A device for moving tubular bodies, includes a conveyor belt for feeding a plurality of tubular pieces, each extending along a respective axis of extension, in such a way as to provide a succession of groups of tubular pieces where each group is defined by a predetermined number of tubular pieces positioned in succession along the respective axis of extension and transversely offset therefrom.

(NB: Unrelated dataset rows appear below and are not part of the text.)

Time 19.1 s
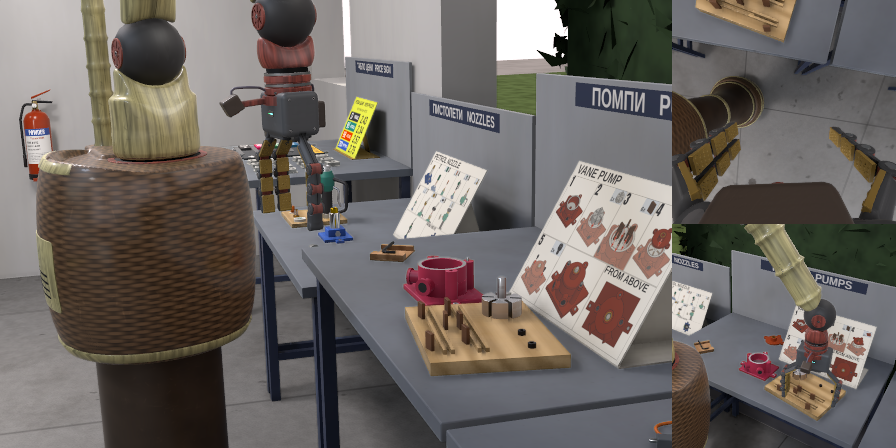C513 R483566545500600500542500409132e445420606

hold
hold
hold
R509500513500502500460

The device includes at least one housing for containing at least one tubular piece inside of which an air cushion is produced by which the tubular piece is transferred translationally outside the housing along its respective axis of extension.

This application is the National Phase of International Application PCT/IB2016/056090 filed Oct. 12, 2016 which designated the U.S.

This application claims priority to Italian Patent Application No. 102015000062964 filed Oct. 19, 2015.

TECHNICAL FIELD

This invention relates to a device and a method for moving tubular bodies, made preferably of paper, paperboard, cardboard or plastic material.

Preferably, such tubular bodies define a component of a smokable article, for example a cigarette, and in particular, such tubular components are assembled to portions of a cigarette filter to make composite filters.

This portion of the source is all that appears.